1. Migrate upwards in the layers of abstraction
Pay attention to what aspects of your systems are being automated and leverage those abilities to do more work.
Naive next token prediction has already begun to change some areas like graphic design, copywriting, and customer service. But this is not to say the jobs no longer exist. Instead, if the humans doing these jobs can notice which aspects of their work are now possible to do with AI-based systems, and augment their workflow to leverage these new capabilities, they can transform their potential replacement into a huge multiplier of their productive output.
For example, it could be the case that an analyst in the future goes from scouring the internet and building graphs, to instead analysing the outputs of agents doing the same work, effectively turning the human into a supervisor and quality assurance officer of a machine who produces the output, rather than the entity who produces the output themselves.

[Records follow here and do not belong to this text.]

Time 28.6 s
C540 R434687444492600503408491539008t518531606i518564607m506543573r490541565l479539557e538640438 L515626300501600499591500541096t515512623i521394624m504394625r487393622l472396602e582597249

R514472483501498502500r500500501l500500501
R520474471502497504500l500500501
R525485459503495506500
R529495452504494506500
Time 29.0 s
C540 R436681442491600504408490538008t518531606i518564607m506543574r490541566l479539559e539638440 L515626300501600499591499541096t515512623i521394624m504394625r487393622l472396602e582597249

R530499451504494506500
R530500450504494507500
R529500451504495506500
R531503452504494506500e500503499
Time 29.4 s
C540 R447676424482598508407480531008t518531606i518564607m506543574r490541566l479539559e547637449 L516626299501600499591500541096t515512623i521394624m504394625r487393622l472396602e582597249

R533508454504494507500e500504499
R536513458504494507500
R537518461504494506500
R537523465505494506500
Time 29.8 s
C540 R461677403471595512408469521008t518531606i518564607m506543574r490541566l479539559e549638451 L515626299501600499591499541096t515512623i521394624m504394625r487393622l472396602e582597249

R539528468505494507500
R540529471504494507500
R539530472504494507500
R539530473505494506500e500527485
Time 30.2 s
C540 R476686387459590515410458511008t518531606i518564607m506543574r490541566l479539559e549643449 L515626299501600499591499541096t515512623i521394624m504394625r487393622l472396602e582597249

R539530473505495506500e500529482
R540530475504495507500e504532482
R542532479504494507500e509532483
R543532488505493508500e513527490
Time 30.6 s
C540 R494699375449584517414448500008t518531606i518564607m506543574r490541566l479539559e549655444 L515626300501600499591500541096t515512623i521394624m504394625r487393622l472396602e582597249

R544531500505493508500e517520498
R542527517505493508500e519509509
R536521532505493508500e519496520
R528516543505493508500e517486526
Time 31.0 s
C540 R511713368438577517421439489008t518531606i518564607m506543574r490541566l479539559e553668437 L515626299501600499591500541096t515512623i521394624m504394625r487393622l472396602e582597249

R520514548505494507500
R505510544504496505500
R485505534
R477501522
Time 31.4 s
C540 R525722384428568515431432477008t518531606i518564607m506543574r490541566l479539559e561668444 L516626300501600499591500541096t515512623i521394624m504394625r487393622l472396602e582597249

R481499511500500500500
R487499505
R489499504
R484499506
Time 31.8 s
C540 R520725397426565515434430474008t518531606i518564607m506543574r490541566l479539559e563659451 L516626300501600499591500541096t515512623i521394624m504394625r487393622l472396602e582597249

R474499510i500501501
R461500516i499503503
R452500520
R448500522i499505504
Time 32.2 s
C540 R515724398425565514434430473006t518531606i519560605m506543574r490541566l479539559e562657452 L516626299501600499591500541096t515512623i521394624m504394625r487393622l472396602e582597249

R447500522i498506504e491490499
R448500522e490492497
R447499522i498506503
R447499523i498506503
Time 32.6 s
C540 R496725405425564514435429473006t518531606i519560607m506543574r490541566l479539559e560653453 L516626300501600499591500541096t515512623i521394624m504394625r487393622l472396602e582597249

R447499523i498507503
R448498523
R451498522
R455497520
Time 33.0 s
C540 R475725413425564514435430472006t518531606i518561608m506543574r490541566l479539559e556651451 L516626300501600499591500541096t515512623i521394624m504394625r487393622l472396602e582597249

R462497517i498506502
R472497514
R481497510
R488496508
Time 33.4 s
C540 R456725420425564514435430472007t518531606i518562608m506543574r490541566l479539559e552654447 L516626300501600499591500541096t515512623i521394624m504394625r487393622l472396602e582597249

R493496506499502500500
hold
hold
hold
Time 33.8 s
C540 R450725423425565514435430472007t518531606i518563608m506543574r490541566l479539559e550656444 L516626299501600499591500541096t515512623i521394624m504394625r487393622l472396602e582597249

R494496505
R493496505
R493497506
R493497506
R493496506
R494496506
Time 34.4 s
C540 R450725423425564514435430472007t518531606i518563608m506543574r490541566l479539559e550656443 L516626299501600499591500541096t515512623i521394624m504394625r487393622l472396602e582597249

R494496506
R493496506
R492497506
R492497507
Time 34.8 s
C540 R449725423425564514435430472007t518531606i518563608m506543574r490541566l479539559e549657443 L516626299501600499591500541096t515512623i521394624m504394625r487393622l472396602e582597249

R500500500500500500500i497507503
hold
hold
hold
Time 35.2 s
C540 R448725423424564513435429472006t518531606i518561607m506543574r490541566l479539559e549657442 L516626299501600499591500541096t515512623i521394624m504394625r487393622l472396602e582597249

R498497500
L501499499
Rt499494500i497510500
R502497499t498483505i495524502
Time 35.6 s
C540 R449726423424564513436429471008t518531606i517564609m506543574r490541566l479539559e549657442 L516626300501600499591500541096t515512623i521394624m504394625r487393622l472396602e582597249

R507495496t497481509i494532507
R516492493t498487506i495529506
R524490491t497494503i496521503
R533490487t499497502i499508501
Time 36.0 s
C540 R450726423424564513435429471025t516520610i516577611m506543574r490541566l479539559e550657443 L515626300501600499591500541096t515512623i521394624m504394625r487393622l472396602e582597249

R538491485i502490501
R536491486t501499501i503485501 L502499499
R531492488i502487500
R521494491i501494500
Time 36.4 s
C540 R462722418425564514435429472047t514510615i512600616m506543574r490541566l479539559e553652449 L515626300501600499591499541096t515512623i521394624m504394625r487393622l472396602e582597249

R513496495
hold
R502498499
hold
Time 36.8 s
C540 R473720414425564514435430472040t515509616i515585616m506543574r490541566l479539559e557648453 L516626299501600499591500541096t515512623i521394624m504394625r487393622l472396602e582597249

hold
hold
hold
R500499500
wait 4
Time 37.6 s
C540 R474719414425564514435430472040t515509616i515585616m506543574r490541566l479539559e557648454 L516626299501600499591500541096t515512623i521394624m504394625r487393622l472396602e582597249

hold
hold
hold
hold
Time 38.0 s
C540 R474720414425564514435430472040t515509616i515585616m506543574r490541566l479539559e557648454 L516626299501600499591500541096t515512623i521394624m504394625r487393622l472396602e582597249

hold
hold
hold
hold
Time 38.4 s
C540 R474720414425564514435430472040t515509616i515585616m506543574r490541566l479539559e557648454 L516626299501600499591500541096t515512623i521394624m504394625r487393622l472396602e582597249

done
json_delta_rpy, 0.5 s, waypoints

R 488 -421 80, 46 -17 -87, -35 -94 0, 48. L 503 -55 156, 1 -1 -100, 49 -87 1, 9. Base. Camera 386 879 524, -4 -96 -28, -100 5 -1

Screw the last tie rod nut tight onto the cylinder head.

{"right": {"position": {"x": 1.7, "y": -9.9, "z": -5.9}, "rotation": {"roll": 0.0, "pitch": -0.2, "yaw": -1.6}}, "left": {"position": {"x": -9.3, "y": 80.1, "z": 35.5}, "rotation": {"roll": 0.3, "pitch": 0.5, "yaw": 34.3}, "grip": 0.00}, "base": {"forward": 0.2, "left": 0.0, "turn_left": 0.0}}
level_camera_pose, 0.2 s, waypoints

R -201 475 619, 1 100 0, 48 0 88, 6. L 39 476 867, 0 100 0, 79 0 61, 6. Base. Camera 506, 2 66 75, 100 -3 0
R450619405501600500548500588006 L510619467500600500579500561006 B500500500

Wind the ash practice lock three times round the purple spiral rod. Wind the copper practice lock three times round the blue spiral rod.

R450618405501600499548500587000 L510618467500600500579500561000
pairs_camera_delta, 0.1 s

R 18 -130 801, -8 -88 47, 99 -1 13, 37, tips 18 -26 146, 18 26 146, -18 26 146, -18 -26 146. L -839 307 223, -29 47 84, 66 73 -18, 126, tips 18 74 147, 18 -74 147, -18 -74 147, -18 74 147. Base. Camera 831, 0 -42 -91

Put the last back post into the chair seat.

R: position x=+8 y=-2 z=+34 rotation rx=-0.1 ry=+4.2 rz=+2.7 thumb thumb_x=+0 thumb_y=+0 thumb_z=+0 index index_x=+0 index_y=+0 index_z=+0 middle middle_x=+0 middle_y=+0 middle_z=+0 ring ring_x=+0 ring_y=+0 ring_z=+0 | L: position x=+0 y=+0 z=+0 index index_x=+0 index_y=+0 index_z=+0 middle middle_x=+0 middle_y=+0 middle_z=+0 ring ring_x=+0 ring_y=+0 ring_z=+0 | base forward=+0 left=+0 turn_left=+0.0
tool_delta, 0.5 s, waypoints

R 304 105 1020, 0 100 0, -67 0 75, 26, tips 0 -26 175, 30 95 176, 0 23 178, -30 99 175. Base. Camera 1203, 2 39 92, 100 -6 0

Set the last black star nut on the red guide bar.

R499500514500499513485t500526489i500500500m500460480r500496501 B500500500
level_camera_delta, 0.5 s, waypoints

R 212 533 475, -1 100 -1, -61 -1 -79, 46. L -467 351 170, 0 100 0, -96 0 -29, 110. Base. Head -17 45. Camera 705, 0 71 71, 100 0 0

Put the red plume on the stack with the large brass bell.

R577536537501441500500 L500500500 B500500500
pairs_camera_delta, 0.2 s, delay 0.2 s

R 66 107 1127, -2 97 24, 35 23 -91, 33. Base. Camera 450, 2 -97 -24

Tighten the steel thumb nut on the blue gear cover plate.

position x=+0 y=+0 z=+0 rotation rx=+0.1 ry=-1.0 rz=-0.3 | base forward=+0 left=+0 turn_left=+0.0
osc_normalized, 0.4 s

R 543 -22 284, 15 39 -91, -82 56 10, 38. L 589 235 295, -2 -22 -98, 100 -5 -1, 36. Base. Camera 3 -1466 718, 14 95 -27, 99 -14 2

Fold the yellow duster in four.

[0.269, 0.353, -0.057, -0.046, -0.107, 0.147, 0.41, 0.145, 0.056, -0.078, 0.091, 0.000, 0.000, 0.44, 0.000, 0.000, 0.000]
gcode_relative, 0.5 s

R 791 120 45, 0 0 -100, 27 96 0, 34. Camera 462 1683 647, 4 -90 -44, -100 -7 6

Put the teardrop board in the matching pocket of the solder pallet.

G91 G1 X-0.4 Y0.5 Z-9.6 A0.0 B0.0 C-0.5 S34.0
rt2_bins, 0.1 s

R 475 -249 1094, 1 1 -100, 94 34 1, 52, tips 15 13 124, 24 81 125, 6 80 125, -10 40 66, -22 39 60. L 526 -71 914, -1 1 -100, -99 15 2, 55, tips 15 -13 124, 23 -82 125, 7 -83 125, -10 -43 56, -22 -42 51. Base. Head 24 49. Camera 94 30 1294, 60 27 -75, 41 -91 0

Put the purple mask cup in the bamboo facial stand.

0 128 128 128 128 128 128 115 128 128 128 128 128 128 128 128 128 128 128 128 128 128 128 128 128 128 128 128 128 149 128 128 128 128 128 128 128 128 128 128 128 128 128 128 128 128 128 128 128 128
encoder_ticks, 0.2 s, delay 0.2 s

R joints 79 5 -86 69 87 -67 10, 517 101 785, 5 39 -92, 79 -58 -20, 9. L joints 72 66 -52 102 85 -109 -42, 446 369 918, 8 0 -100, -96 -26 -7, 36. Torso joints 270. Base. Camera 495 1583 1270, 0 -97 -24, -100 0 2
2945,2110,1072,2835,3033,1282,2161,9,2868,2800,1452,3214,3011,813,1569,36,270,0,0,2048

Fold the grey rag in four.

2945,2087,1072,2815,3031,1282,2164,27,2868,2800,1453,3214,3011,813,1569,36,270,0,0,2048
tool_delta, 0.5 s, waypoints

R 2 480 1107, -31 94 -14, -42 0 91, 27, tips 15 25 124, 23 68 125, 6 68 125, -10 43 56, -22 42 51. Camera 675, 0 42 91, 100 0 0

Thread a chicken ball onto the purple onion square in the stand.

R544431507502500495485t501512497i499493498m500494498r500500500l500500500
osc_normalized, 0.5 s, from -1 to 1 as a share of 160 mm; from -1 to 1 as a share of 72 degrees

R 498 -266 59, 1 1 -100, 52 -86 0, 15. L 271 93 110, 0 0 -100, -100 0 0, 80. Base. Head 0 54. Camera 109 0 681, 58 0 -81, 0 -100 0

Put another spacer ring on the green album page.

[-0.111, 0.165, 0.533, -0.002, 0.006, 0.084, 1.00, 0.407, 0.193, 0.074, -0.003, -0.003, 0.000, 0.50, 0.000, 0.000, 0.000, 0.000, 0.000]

2. Increasingly leverage machine reasoning in software systems
Let's imagine we want to extract payment details from human written emails, like bank details or PayPal addresses. Let's imagine we get a thousand of these emails per day.
In the modern context we have two options:
- We could write complex pattern matching software systems that look for all conceivable forms of payment details
- Alternatively, we can make an API call and have a Language Model spit out JSON containing the required details.
I'd argue that we should increasingly be opting for the latter options, because it benefits from improvements in model performance that will inevitably arrive in ~3 months, whilst the former does not. The first option requires long periods of development, teams of software engineers and adds complexity to our organisation, whilst the latter can be done in an afternoon and start getting results. If the results are bad at first, we can iterate, initially by trying prompt engineering techniques (e.g. providing correct and incorrect examples).
This is not to say that there is no value in more traditional deterministic systems that provide greater powers of interpretability. It just needs to be acknowledged that when done with thought and care, language models can provide a 95% solution with minimal negative externalities for a fraction of the time and effort.
Conclusion
When building new systems, like companies or software, we should be cognizant of how they might look in a world where my predictions in the bullet point list above come to fruition.
The labs are working as hard as they possibly can on the next breakthroughs, throwing billions of dollars at the greatest minds and machines. They are not slowing down, and we should not expect generality of systems to either. We'd be wise to observe the shift taking place with todays systems in the presence of basic AI models and consider that in a world of increasingly competent exploitation of increasingly competent machines, our current systems are going to be put under strain, warp, and eventually either evolve or break. It has only just begun.